El Comité de Salud Medioambiental de la Asociación Española de Pediatría (AEP) ha lanzado una alerta clara: los niños y adolescentes son más vulnerables al calor que los adultos porque su sistema de termorregulación todavía está en desarrollo y dependen en gran medida de los adultos para hidratarse y protegerse adecuadamente. Por ello, reclaman que se establezcan medidas de climatización en los centros educativos a partir de los 26-27 grados.

El doctor Juan Antonio Ortega, coordinador del Comité, es contundente: "El calor en las aulas y patios escolares no es solo una cuestión de confort, sino un problema de salud pública infantil. Ya no puede tratarse como una simple incomodidad ni como un problema menor de final de curso". En algunas ciudades la situación ha llegado al punto de que los profesores han optado por dar clase en el exterior ante la imposibilidad de permanecer dentro de las aulas.

Peor memoria, más somnolencia y riesgo de lipotimias

Varios estudios citados por la AEP demuestran que las altas temperaturas en el aula deterioran la capacidad de atención, concentración y memoria de los alumnos, además de aumentar la somnolencia, el cansancio y la irritabilidad. Los efectos comienzan a notarse a partir de los 26-27 grados, pero cuando la temperatura supera los 29-30 grados, el riesgo se agrava: "Hay niños que sufren lipotimias, golpes de calor y efectos de sopor", advierte el doctor Ortega, quien señala que en Murcia se han registrado numerosos episodios de pérdida de conocimiento. A esto se suma el impacto sobre el rendimiento académico: en aulas sin climatización adecuada, la probabilidad de suspenso aumenta un 12,3%, según los datos de la AEP. La calidad del aire interior agrava aún más el problema, ya que niveles de dióxido de carbono superiores a 1.400 partículas por millón se asocian a una reducción del 10% en la memoria visual.

Parte del problema tiene raíces estructurales. Muchos centros educativos españoles fueron construidos para unas condiciones climáticas muy distintas a las actuales: patios excesivamente pavimentados, sin sombra ni arbolado, ventilación insuficiente y edificios poco adaptados térmicamente. El resultado es que algunos colegios se convierten en espacios especialmente vulnerables durante los meses cálidos. "Las escuelas deben ser también refugios climáticos y entornos protectores para la infancia", subraya el doctor Ortega. "La adaptación climática de los centros educativos no es un lujo arquitectónico, sino una inversión en salud infantil, aprendizaje y equidad".

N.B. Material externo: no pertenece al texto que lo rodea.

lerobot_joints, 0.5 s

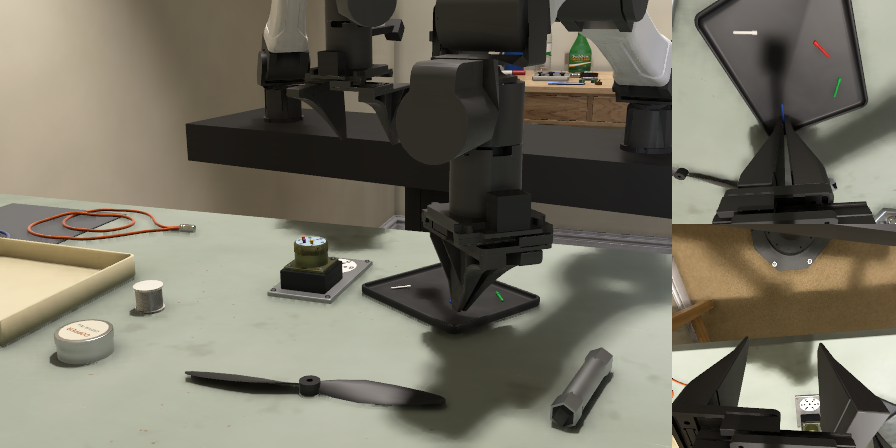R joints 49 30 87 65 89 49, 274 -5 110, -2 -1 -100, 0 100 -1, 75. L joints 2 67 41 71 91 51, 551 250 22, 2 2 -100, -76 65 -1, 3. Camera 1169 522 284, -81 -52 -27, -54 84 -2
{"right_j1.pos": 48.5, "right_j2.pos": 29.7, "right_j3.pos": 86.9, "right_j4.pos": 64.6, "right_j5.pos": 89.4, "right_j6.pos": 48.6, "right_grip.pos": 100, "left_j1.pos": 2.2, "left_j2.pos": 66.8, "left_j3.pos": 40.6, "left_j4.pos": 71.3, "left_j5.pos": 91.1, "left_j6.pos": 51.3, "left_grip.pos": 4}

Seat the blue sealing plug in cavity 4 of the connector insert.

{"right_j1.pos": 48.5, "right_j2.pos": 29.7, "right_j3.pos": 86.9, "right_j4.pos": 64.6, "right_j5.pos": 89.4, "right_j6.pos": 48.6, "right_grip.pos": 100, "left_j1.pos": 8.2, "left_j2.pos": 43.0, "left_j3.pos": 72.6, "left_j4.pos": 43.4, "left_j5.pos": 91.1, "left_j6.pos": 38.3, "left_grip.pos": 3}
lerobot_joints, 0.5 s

Qué soluciones proponen los pediatras

La AEP apuesta por una estrategia que combine medidas arquitectónicas, ambientales y organizativas. Entre las más urgentes destacan mejorar la ventilación natural y cruzada de los edificios, monitorizar la temperatura, la humedad y la calidad del aire, crear sombra y zonas de arbolado en los patios, garantizar el acceso al agua y favorecer hábitos de hidratación frecuentes, así como reorganizar las actividades físicas en los momentos de mayor calor. Los pediatras insisten en que estas medidas deben aplicarse de forma permanente y no solo cuando se declare una ola de calor.

UNICEF España se ha sumado a la demanda, proponiendo además un sistema de análisis de riesgos adaptado a las necesidades de la infancia y un protocolo estatal específico de atención a menores en situaciones de emergencia climática. El doctor Ortega va más allá y reclama una ley general de salud ambiental escolar: "Hace falta regular los entornos escolares para tener un buen diagnóstico y aplicar esta ley, que equivale a la salud laboral del adulto".